Mykonos is well known as a party island along with the luxury it provides. Nevertheless, the inner personality of the island is defined by its own trademarks, nowhere else to be seen. Take a closer look to the most iconic distinctive characteristics of Mykonos and indulge in the island’s unique spirit.
Petros the Pelican
Petros, the Great White Pelican, is the official mascot of Mykonos. The story begins in 1958, when a local fisherman found a wounded pelican off the coast of Mykonos shore. The pelican was nursed to health and stayed on the island ever since. Soon, it adopted the name “Petros”, after the hero of Mykonos during the years of the German Possession, Petros Drakopoulos. In 1963 Jacky Kennedy gifted two white pelicans to the island, for joining Petros. With their arrival in the island a real feast began; Petros, dressed as a groom with a bow-tie was led to the harbor in order to receive the brides. This is how Mykonos was connected with the pelicans, although these birds never bred on the island.

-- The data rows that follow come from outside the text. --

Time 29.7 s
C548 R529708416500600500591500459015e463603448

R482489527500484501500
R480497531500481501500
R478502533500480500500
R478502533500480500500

The windmills are a characteristic feature of the Mykonian landscape. Scattered around the island and facing the North, they stand still overlooking the Aegean Sea and is the first thing seen while approaching to the harbor of Alefkandra. There are currently 16 windmills on Mykonos, seven of which are positioned on the famous landmak hill in Chora. Most of them were built by the Venetians in the 16th century, but construction continued into the early 20th century. They were primarily used to mill wheat and were an important source of income for the inhabitants. Their use gradually declined until they ceased production in the middle of the 20th century. The windmills are no longer operational but some of them have been renovated and converted into museums.
A miniature Cycladic version of Italian Venice, located in the southwest end of the harbor in Chora is inviting you to see a multicolored neighborhood that gives the impression of floating on water, since the houses stand on the very waterfront and get hit by the waves. The whitewashed narrow streets shape up a maze, originally designed to confuse pirates if they attacked the town, open up a new world to explore and, why not, let yourself get lost in it!
Houses in Mykonos feature the distinguished Cycladic architecture, built in a cubic scheme and whitewashed, with wooden windows and doors painted in intense colours, flat roofs and flowered balconies. The narrow alleys are also lime washed, so they have a bright white colour. The special characteristic of the architecture in Mykonos, which slightly differentiates from the rest of Cyclades, is that the houses have a smooth and asymmetrical shape on their corners, attributing a perfect harmony to the whole form.
Delos island lies near Mykonos and is one of the most important mythological, historical and archaeological sites in Greece. It is considered as the birthplace of Apollo, the god of light and music, and his twin sister Artemis, the goddess of the hunt and wilderness. Boats from Mykonos arrive on the west coast of Delos Island, in the Commercial Harbor near the south end of the ancient ruins.